Андрей не успел еще, как следует, рассмотреть чужой лагерь, как откуда-то изза скал появился мальчишка лет примерно пятнадцати, в потертых зеленых камуфлированных штанах, футболке и джинсовой жилетке, с пучком брусничных веточек в руке. 

— Здравствуйте, — сказал мальчишка, кладя бруснику на камень и отряхивая с ладоней приставший мусор. 

— Здравствуй, — сказал Андрей. 

— Твой лагерь? 

— Мой, — мальчик оглядел взмокшего под ношей Андрея. — Отдохните, у меня чай как раз вскипел. 

— Спасибо, — Андрей улыбнулся и назвал свое имя. 

— Борис, — сказал хозяин лагеря, пожимая протянутую Андреем руку. — Только заварка вот кончилась; ну, с брусникой не хуже. 

— Да есть у меня чай, — Андрей принялся освобождаться от рюкзака; Борис сразу шагнул к нему, помог, ловко перехватив рюкзак сзади. Они уселись чаевничать между костром и палаткой — там был расстелен на земле вытащенный, видимо, из палатки пенополиуретановый коврик, именуемый в просторечии «пенкой». На пенке валялась заношенная, но относительно чистая энцефалитка, эмалированная миска, пара книжек. Андрей вдруг узнал несколько мрачновато оформленную обложку одной из них, рассмеялся. Молчаливый Борис недоуменно посмотрел на него, оторвавшись от приготовления чая. 

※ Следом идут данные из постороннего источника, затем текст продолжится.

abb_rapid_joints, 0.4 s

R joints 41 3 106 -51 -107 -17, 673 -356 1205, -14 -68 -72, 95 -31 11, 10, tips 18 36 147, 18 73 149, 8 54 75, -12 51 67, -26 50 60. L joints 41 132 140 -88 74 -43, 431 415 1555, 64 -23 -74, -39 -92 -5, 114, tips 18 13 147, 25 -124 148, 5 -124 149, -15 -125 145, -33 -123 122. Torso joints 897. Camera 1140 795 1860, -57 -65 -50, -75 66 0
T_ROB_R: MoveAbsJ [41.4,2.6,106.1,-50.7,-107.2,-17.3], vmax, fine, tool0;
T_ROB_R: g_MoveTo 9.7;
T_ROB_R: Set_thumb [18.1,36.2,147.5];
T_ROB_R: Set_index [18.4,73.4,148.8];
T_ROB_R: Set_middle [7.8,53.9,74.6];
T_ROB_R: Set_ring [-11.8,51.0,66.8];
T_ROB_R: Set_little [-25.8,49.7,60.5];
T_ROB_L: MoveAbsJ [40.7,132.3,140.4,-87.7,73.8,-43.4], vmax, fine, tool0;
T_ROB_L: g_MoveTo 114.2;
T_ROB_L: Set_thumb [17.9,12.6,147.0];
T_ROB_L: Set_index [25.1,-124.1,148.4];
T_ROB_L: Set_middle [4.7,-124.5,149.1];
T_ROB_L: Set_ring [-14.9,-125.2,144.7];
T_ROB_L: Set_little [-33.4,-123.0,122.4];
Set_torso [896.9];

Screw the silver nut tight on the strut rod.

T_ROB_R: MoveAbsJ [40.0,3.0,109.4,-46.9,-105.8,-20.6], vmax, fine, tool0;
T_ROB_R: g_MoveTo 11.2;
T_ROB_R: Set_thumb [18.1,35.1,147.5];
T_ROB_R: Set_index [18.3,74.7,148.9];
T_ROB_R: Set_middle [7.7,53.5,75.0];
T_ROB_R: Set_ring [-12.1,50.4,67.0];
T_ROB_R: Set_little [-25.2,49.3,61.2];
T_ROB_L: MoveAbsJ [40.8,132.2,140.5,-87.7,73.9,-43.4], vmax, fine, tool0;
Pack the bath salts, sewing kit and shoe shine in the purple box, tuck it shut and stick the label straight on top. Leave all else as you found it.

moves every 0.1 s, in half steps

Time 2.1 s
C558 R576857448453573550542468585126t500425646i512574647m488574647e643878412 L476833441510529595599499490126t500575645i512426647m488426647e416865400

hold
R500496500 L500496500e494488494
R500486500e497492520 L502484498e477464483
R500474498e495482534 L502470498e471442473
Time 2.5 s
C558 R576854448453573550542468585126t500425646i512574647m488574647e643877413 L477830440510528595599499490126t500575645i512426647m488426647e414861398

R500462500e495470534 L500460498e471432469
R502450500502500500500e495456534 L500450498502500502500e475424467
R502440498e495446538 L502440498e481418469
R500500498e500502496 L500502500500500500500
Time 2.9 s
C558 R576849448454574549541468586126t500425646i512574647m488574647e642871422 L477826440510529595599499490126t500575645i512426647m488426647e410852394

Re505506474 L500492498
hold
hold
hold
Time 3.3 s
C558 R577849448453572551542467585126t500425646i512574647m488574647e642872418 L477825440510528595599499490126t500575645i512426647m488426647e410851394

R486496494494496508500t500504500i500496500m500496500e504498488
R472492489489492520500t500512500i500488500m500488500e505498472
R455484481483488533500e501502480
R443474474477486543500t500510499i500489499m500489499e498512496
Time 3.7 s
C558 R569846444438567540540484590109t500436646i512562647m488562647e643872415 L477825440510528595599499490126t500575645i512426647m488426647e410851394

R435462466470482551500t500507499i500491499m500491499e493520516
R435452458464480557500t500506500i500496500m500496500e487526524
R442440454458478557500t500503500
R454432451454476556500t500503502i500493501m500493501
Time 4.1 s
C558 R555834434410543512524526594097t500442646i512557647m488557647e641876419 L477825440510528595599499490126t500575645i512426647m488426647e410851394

— Панина читаешь? — спросил Андрей, кивнув в сторону книжек. 

— Да. А что? 

— Ну и как? Нравится? 

— Нравится.

Такого спокойного и простого ответа Андрей почему-то не ожидал. Вздохнул. 

— Это я — Андрей Панин.

Мальчишка, если и растерялся, то виду не подал. Несколько секунд смотрел оценивающе, потом, видимо, решил поверить.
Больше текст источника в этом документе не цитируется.